Assessing tree root distributions using ground-penetrating radar and machine learning algorithms

Tree cultivation provides food, raw materials, carbon sequestration, and many other ecosystem services. Developing innovative approaches for tree analysis to help optimize their management is crucial. Cherry trees provide numerous health and economic benefits, with Michigan home to 75% of the cherry trees grown in the United States. In this study, we investigated the coarse root architecture of tart cherry trees using non-invasive imaging techniques to reconstruct their spatial distribution and extent. Roots from matured orchards in Michigan were imaged using ground-penetrating radar (GPR) with an 800 MHz antenna. The processed radiograms were analyzed using MALA Vision software, through which a three-dimensional cube was generated. Depth slices extracted from this cube were subsequently analyzed using convolutional neural networks—a novel approach employed to identify and extract root patterns from the imaging data.

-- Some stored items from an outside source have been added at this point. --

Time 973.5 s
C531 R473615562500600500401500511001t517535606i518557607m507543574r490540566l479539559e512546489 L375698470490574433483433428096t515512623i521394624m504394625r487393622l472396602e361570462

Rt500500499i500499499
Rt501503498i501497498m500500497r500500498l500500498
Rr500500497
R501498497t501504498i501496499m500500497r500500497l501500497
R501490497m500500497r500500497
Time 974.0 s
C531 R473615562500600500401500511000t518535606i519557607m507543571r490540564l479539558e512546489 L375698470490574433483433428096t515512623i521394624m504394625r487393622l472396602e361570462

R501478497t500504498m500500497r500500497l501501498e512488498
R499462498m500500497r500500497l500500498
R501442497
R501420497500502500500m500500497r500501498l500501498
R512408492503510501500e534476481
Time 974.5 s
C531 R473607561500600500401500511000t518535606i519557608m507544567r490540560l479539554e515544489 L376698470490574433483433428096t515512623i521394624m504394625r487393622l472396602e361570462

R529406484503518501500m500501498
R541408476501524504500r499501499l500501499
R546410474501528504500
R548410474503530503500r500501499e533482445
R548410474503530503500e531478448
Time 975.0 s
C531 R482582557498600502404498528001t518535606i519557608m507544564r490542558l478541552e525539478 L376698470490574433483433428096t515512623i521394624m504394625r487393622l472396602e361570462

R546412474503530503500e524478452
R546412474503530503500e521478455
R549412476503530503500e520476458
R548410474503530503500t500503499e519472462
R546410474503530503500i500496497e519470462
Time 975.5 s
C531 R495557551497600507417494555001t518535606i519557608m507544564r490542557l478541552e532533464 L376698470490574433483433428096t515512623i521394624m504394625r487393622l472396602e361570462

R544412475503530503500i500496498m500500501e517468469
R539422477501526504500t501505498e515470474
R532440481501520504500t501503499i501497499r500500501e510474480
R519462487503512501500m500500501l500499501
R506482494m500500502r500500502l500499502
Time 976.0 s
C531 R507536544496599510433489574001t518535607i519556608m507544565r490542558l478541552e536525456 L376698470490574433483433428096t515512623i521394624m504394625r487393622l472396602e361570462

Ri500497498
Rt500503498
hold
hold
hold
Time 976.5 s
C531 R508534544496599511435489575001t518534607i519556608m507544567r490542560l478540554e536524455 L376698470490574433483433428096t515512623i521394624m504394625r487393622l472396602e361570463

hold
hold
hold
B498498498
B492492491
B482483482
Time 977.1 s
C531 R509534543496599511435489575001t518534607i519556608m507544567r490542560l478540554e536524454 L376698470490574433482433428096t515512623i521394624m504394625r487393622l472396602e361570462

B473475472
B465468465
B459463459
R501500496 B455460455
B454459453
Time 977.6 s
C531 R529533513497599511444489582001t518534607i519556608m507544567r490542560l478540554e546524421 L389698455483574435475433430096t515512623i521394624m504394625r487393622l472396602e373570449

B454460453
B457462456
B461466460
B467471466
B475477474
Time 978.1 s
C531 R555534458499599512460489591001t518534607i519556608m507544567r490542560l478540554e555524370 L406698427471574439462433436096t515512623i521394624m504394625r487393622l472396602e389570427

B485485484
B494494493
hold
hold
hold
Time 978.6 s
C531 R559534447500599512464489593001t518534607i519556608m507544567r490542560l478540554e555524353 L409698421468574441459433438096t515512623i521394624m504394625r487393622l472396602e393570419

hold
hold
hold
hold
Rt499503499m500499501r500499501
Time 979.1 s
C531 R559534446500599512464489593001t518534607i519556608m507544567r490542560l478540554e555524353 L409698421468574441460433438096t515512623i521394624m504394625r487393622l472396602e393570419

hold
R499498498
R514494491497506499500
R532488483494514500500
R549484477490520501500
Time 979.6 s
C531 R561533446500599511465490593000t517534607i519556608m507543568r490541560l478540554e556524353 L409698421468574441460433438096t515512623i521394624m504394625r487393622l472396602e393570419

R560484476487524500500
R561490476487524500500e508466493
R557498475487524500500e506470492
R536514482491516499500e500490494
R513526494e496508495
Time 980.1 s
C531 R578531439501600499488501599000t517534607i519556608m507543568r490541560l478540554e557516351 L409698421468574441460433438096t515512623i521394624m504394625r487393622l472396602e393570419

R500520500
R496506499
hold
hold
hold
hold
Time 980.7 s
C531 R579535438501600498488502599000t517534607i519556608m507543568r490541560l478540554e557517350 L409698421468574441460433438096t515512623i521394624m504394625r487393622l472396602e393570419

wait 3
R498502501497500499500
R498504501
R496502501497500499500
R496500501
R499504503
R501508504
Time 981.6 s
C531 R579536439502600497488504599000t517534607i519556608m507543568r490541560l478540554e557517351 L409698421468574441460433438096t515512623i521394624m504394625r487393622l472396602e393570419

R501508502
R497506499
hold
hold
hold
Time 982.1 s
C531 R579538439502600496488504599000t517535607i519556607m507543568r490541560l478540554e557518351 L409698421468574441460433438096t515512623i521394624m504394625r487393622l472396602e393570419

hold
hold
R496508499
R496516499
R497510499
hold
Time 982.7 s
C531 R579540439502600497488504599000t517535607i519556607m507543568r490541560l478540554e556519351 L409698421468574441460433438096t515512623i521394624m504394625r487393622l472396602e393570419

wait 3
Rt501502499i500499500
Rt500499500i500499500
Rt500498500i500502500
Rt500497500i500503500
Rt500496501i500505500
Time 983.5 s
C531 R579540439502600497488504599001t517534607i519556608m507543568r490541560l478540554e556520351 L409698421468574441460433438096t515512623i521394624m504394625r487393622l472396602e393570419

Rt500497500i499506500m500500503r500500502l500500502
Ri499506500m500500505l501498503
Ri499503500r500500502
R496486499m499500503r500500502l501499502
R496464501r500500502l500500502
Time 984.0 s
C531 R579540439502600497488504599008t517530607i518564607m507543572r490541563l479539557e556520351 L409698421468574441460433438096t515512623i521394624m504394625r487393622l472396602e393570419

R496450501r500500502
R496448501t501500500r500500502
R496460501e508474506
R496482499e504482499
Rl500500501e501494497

A nondestructive, controlled root experiment was conducted to validate and assess the detection capabilities of the GPR frequency employed. The findings from this experiment informed the image interpretation process used to reconstruct root geometry. Results indicated that the GPR could detect and reconstruct coarse roots with diameters as small as 4.3 cm. To establish an allometric relationship between root systems and canopy size, an unmanned aerial vehicle was utilized to estimate tree canopy dimensions. Comparative analysis revealed that the lateral extent of coarse roots was approximately 1.2 times larger than the canopy area. Finally, a separate experiment involving root proxies was developed to create a predictive model for root biomass, achieving an accuracy of 95%.